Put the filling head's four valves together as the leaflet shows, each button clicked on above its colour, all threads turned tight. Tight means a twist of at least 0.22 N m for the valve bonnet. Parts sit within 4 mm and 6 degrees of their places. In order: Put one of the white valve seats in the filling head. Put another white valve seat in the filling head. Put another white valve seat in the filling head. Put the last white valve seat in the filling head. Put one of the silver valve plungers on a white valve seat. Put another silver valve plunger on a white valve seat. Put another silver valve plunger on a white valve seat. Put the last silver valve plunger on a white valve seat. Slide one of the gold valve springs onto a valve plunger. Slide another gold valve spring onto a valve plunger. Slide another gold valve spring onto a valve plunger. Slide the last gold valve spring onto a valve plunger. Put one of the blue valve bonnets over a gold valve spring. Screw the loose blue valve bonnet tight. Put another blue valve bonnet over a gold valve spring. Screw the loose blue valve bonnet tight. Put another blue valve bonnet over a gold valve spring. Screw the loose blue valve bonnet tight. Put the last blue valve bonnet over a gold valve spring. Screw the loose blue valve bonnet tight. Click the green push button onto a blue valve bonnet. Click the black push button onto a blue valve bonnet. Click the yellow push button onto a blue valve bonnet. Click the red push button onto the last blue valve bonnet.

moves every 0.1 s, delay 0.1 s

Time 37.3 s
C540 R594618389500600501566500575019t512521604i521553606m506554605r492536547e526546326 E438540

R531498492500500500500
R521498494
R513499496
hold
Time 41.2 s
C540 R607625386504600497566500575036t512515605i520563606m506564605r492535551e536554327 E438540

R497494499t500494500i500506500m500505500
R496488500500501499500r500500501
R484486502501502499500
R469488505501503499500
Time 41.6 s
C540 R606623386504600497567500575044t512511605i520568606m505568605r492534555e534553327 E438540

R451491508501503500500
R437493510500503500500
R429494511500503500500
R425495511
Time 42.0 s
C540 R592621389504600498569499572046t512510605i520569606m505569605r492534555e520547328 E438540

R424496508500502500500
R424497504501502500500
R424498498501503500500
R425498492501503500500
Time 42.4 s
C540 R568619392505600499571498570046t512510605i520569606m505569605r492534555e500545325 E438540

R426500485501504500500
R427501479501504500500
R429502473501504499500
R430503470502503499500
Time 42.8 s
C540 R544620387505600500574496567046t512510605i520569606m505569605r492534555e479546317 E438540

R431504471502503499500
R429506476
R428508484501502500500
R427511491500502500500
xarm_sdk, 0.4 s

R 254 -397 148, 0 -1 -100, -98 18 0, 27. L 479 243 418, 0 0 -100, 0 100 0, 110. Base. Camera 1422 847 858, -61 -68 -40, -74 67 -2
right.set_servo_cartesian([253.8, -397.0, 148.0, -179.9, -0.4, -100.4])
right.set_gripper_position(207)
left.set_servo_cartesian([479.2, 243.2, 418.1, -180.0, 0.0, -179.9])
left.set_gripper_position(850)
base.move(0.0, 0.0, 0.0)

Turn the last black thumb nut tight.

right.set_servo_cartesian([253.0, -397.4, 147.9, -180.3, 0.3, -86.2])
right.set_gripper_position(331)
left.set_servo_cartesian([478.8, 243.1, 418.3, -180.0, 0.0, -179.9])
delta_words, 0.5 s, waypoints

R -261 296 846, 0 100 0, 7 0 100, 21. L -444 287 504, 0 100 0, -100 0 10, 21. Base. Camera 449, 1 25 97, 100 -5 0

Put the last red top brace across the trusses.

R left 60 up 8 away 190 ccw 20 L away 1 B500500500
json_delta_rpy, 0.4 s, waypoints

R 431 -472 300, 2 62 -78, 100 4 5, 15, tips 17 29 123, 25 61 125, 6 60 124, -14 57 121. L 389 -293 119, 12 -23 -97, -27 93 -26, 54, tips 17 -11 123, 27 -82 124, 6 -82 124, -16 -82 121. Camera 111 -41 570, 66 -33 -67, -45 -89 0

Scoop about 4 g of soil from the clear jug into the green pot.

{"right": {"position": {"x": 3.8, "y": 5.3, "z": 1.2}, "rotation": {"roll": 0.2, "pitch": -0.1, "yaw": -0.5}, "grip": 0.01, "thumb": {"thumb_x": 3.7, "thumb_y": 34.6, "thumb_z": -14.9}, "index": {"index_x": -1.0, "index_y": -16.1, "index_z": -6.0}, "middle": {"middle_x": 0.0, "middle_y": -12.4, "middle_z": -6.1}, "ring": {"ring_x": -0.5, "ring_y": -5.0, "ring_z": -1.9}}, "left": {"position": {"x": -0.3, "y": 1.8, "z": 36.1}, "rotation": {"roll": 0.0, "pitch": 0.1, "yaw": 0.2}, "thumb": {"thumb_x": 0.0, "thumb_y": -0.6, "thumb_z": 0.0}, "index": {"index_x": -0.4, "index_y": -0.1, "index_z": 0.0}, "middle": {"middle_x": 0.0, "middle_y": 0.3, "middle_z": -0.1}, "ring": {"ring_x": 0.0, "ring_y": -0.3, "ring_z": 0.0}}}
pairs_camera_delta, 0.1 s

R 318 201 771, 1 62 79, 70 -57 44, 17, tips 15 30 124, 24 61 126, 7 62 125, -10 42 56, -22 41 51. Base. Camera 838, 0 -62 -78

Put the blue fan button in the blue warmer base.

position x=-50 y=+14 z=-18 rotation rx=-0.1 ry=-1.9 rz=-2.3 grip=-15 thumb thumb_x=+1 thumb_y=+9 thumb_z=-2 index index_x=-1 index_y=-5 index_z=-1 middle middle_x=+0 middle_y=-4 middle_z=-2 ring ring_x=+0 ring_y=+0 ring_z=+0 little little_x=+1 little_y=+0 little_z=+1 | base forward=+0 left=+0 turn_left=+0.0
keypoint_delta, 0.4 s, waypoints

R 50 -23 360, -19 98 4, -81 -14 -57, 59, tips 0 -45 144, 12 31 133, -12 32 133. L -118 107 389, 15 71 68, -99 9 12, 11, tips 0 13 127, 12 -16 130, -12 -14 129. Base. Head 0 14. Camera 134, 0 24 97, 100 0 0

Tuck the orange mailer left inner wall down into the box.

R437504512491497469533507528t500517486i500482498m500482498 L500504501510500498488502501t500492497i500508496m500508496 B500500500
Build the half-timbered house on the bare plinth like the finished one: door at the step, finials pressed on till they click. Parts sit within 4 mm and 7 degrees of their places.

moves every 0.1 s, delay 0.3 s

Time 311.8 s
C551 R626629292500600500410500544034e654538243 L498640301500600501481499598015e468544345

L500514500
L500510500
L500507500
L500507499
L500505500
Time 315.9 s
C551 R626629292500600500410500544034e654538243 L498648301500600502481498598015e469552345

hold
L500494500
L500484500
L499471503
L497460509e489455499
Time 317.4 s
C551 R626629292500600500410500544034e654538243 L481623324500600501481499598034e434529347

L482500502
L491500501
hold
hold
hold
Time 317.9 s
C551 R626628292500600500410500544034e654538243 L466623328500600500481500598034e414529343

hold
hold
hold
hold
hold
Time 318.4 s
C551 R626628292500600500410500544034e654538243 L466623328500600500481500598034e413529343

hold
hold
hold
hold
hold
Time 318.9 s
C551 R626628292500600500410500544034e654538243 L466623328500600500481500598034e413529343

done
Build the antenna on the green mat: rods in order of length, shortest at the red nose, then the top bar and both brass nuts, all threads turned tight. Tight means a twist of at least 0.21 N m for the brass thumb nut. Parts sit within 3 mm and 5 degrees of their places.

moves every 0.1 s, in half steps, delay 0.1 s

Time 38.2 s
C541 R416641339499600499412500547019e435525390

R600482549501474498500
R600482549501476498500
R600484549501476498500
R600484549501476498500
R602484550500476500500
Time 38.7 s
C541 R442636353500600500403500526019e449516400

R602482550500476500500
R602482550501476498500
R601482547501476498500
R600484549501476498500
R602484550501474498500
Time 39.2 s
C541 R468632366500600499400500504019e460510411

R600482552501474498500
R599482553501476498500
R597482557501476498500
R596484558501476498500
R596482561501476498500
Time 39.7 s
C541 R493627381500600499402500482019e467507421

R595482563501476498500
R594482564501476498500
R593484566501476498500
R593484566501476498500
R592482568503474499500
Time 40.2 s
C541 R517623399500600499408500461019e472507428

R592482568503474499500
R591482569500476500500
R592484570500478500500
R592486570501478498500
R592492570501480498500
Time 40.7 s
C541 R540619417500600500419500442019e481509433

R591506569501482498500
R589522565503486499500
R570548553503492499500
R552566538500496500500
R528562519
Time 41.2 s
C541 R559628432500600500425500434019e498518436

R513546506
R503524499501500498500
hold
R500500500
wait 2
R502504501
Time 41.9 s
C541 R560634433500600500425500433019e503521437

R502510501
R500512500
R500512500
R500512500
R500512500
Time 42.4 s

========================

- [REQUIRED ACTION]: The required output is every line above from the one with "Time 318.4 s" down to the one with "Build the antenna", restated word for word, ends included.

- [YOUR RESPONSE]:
Time 318.4 s
C551 R626628292500600500410500544034e654538243 L466623328500600500481500598034e413529343

hold
hold
hold
hold
hold
Time 318.9 s
C551 R626628292500600500410500544034e654538243 L466623328500600500481500598034e413529343

done
Build the antenna on the green mat: rods in order of length, shortest at the red nose, then the top bar and both brass nuts, all threads turned tight. Tight means a twist of at least 0.21 N m for the brass thumb nut. Parts sit within 3 mm and 5 degrees of their places.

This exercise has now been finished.